U.S. crude stockpiles probably fell by 2 million barrels last week, or 0.6 percent, according to a Bloomberg News survey before an Energy Department report tomorrow. Tropical Storm Isaac was near hurricane strength as it headed for the Gulf coast, according to the National Hurricane Center. Processing units at Venezuela’s 645,000 barrel-a-day Amuay plant remain halted after a gas explosion on Aug. 25 that killed 48 people. Oil also increased before a U.S. Federal Reserve symposium in Jackson Hole, Wyoming, on Aug. 31.
“Crude trade will remain jittery this week as storm-related disruptions and refinery and storage tank fires in Venezuela keep investors on edge,” said Andrey Kryuchenkov, an analyst at VTB Capital in London. “On top of that we have expectations of action from central bankers.”
Oil for October delivery advanced as much as $1.07, or 1.1 percent, to $96.54 a barrel and was at $96.25 in electronic trading on the New York Mercantile Exchange at 1:29 p.m. London time. The contract fell 68 cents, or 0.7 percent, to $95.47 yesterday, the lowest close since Aug. 15. Prices are 2.3 percent lower this year.

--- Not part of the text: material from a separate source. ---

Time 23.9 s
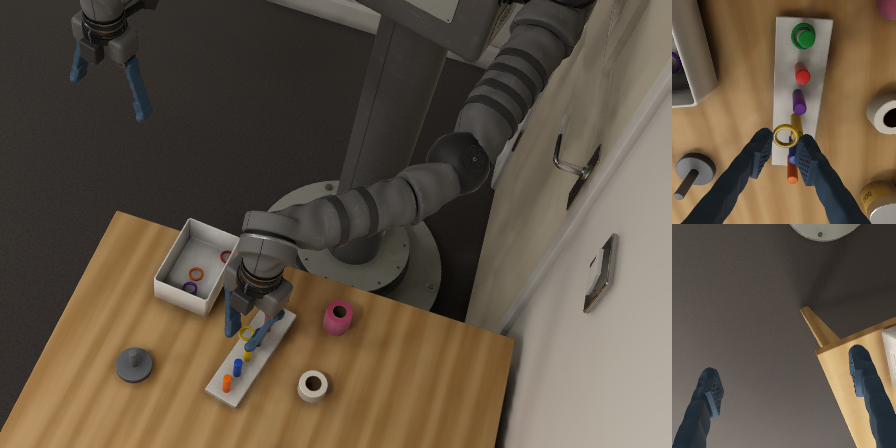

Brent oil for October settlement was at $112.60 a barrel, up 33 cents, on the London-based ICE Futures Europe exchange. The European benchmark grade’s premium to WTI was at $16.38, from $16.79 yesterday.
U.S. crude inventories may fall for a fifth week, the longest run of declines since July 2011, according to the median of 11 analyst estimates before the Energy Department’s report. The decrease would leave inventories at the lowest level since March 23.
Gasoline supplies may have fallen 1.4 million barrels, and distillate stockpiles, a category that includes diesel and heating oil, probably rose 400,000 barrels, the survey showed.
The industry-funded American Petroleum Institute will publish its supply report later today.
Tropical Storm Isaac’s winds held steady at 70 miles (113 kilometers) an hour, 4 mph below hurricane level, as it moved northwest toward landfall late today or early tomorrow in southern Louisiana, the U.S. National Hurricane Center said at 8 a.m. East Coast time.
About 78 percent of oil production and 48 percent of natural gas output from the Gulf of Mexico has been shut in as Isaac approaches, a Bureau of Safety and Environmental Enforcement report showed yesterday.
Petroleos de Venezuela SA said that all of the fires at storage tanks at its Amuay refinery in Falcon state have now been extinguished, according to a message on its Twitter Inc. account. There is no structural damage to the processing units at the facility about 240 miles west of Caracas, which will be restarted within two days of the flames being extinguished, according to Oil Minister Rafael Ramirez.
Venezuela has 4 million barrels of inventories of gasoline and other petroleum products and continues to produce 735,000 barrels of gasoline a day at plants, including nearby Cardon, according to Ramirez.
Federal Reserve Chairman Ben S. Bernanke will speak at the Kansas City Fed’s annual symposium in Jackson Hole on Aug. 31, where he may shed light on the likelihood of a third round of asset purchases. The central bank bought $2.3 trillion of debt since 2008 in two previous rounds of quantitative easing.